Brittany Maynard recently announced her decision to end her life. By all accounts she’s an articulate bright young woman who is afflicted with an aggressive brain tumor. Her prognosis includes prolonged suffering and a loss of control. In part because of how vocal she’s been and in part because she is young and looks so vibrant, she has brought national attention back to the question of physician assisted suicide (PAS). Brittany Maynard has not yet committed suicide, but if she does it will be legal (she now lives in Oregon) and at a time of her choosing.
Gillian Bennett committed suicide not so long ago, also because of expected loss of control and possible suffering. But Bennett was much older than Maynard, and her diagnosis was Alzheimer’s, not cancer. Much like Maynard, Bennett proclaimed that the risks and harms of a prolonged dying process was not what she wanted. Instead, she lay in the garden with her husband by her side and passed away painlessly.
Geoffrey Holder also died recently. I don’t know if we should call his death a suicide or not (whatever we call it, I’m convinced by his son’s account that no other death will be quite like his). Like Bennett, Holder decided the struggle would no longer be worth it. Like Bennett, Holder’s last moments were of his own choosing. Unlike Bennett, his illness was the most proximal cause of his death.

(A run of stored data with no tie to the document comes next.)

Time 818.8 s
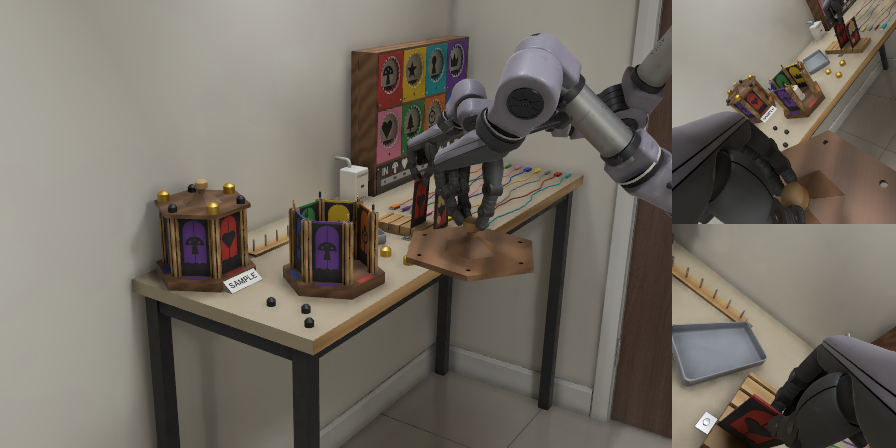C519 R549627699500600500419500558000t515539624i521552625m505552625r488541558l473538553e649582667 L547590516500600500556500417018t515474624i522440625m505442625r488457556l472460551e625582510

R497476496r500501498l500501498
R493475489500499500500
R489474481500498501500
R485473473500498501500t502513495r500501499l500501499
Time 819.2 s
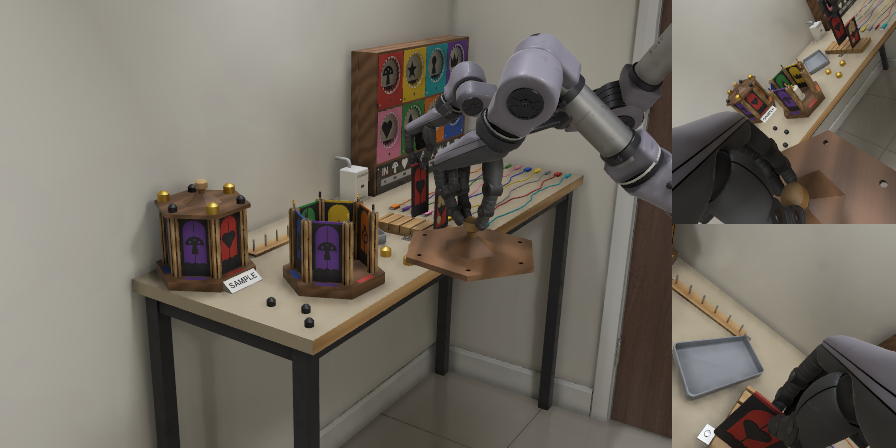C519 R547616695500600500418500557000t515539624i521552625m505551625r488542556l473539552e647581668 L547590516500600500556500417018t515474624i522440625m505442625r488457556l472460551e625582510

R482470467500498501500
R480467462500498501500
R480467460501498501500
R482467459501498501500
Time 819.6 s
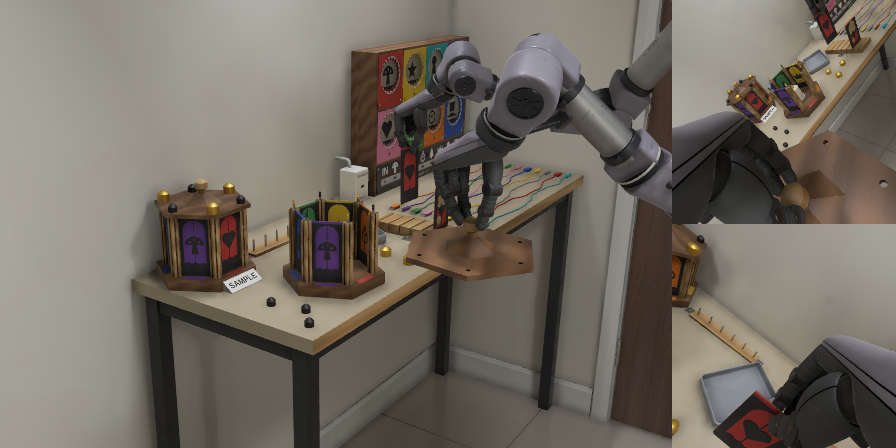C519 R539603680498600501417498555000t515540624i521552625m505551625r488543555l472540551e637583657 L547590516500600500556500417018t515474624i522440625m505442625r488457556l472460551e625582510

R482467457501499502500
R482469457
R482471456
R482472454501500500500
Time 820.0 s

These stories continue a conversation about what it means to have a good life and a good death. Throughout most of the United States and Canada, we routinely let patients like Geoffrey Holder determine the end point of their treatment. But we are much more hesitant to let the Brittany Maynards and the Gillian Bennetts determine the end point of their lives. All can refuse treatment as Holder did; but, in most places, we refuse medical assistance to suicide.
These three stories will not change, in any fundamental way, the discussion about what it means to have a good life and a good death. Over twenty years ago, Dr. Timothy Quill told the story of ‘Diane’ and her physician-assisted suicide. He raised then the very same questions these cases raise today: How much freedom should we give people in determining the end of their life? And what role should we allow medicine to play at the end of life? Indiana and 46 other states give limited freedom to patients and allow medicine only a passive role. The arguments (patient autonomy, coercive burdens on the poor and disabled, and the aims of medicine) have not changed.
But perhaps the background conditions have.
In the 20 plus years since Dr. Quill made headlines, increasing emphasis on palliative care and hospice has started to shift the culture of medical care. No longer simply attempts at aggressive cures, good medical care can be just symptom management. Accepting the inevitability of death, of going gently into that good night, has a foothold in medical practice. Recognizing the patient’s right to refuse medical treatment strengthens this foothold. And the question that Brittany Maynard raises, that Gillian Bennett raised before, and that Timothy Quill raised 20 years before that, asks, “Why, when the loss is inevitable, does the patient have to wait for the disease to kill them?”
Should physicians be allowed to help patients choose the time of their passing when the end is near and the harm inevitable? It’s not a new question but it’s one being asked again.
I wouldn’t presume to know the will of the people of Indiana on this issue. But perhaps it’s time to ask them.
Abraham Schwab is an associate professor of philosophy and medical ethicist at IPFW.